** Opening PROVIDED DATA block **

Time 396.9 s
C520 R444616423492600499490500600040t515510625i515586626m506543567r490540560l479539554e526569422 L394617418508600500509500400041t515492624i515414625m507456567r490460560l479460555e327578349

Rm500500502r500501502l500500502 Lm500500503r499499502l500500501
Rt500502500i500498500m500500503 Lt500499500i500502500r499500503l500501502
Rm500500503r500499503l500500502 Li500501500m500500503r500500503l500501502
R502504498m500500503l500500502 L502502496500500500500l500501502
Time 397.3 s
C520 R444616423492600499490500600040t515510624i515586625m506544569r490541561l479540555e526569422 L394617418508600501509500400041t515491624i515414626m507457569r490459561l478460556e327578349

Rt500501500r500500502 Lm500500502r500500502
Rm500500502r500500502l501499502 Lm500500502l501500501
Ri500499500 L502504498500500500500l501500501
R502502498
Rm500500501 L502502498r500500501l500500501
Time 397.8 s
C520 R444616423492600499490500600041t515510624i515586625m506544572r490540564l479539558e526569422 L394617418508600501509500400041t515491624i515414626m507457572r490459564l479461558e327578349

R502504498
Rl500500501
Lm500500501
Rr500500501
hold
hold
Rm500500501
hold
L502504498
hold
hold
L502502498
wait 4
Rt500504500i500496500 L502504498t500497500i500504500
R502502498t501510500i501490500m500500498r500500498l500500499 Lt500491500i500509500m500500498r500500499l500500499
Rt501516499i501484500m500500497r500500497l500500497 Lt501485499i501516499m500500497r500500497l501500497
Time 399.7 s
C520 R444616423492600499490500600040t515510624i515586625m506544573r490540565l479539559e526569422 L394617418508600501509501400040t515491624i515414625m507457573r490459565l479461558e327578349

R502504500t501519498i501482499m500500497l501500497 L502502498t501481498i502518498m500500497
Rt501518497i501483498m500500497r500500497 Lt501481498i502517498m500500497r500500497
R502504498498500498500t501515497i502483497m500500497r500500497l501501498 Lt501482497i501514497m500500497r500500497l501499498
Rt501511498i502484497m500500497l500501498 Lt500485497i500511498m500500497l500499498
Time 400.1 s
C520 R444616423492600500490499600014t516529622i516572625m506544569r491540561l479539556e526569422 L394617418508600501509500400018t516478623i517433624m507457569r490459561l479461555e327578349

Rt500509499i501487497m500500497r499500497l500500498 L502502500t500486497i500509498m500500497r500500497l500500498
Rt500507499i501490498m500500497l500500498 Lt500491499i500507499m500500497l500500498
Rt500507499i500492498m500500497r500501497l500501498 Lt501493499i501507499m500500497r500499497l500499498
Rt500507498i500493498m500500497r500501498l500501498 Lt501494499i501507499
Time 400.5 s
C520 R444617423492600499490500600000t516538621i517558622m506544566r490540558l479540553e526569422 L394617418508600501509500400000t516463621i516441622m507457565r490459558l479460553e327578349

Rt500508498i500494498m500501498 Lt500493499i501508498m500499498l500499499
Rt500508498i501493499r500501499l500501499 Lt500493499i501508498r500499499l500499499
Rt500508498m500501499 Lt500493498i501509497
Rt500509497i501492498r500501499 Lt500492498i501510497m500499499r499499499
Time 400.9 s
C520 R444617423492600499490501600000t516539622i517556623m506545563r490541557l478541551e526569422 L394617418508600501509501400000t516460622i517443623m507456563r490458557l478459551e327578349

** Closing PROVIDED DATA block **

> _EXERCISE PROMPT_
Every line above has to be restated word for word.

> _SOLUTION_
Time 396.9 s
C520 R444616423492600499490500600040t515510625i515586626m506543567r490540560l479539554e526569422 L394617418508600500509500400041t515492624i515414625m507456567r490460560l479460555e327578349

Rm500500502r500501502l500500502 Lm500500503r499499502l500500501
Rt500502500i500498500m500500503 Lt500499500i500502500r499500503l500501502
Rm500500503r500499503l500500502 Li500501500m500500503r500500503l500501502
R502504498m500500503l500500502 L502502496500500500500l500501502
Time 397.3 s
C520 R444616423492600499490500600040t515510624i515586625m506544569r490541561l479540555e526569422 L394617418508600501509500400041t515491624i515414626m507457569r490459561l478460556e327578349

Rt500501500r500500502 Lm500500502r500500502
Rm500500502r500500502l501499502 Lm500500502l501500501
Ri500499500 L502504498500500500500l501500501
R502502498
Rm500500501 L502502498r500500501l500500501
Time 397.8 s
C520 R444616423492600499490500600041t515510624i515586625m506544572r490540564l479539558e526569422 L394617418508600501509500400041t515491624i515414626m507457572r490459564l479461558e327578349

R502504498
Rl500500501
Lm500500501
Rr500500501
hold
hold
Rm500500501
hold
L502504498
hold
hold
L502502498
wait 4
Rt500504500i500496500 L502504498t500497500i500504500
R502502498t501510500i501490500m500500498r500500498l500500499 Lt500491500i500509500m500500498r500500499l500500499
Rt501516499i501484500m500500497r500500497l500500497 Lt501485499i501516499m500500497r500500497l501500497
Time 399.7 s
C520 R444616423492600499490500600040t515510624i515586625m506544573r490540565l479539559e526569422 L394617418508600501509501400040t515491624i515414625m507457573r490459565l479461558e327578349

R502504500t501519498i501482499m500500497l501500497 L502502498t501481498i502518498m500500497
Rt501518497i501483498m500500497r500500497 Lt501481498i502517498m500500497r500500497
R502504498498500498500t501515497i502483497m500500497r500500497l501501498 Lt501482497i501514497m500500497r500500497l501499498
Rt501511498i502484497m500500497l500501498 Lt500485497i500511498m500500497l500499498
Time 400.1 s
C520 R444616423492600500490499600014t516529622i516572625m506544569r491540561l479539556e526569422 L394617418508600501509500400018t516478623i517433624m507457569r490459561l479461555e327578349

Rt500509499i501487497m500500497r499500497l500500498 L502502500t500486497i500509498m500500497r500500497l500500498
Rt500507499i501490498m500500497l500500498 Lt500491499i500507499m500500497l500500498
Rt500507499i500492498m500500497r500501497l500501498 Lt501493499i501507499m500500497r500499497l500499498
Rt500507498i500493498m500500497r500501498l500501498 Lt501494499i501507499
Time 400.5 s
C520 R444617423492600499490500600000t516538621i517558622m506544566r490540558l479540553e526569422 L394617418508600501509500400000t516463621i516441622m507457565r490459558l479460553e327578349

Rt500508498i500494498m500501498 Lt500493499i501508498m500499498l500499499
Rt500508498i501493499r500501499l500501499 Lt500493499i501508498r500499499l500499499
Rt500508498m500501499 Lt500493498i501509497
Rt500509497i501492498r500501499 Lt500492498i501510497m500499499r499499499
Time 400.9 s
C520 R444617423492600499490501600000t516539622i517556623m506545563r490541557l478541551e526569422 L394617418508600501509501400000t516460622i517443623m507456563r490458557l478459551e327578349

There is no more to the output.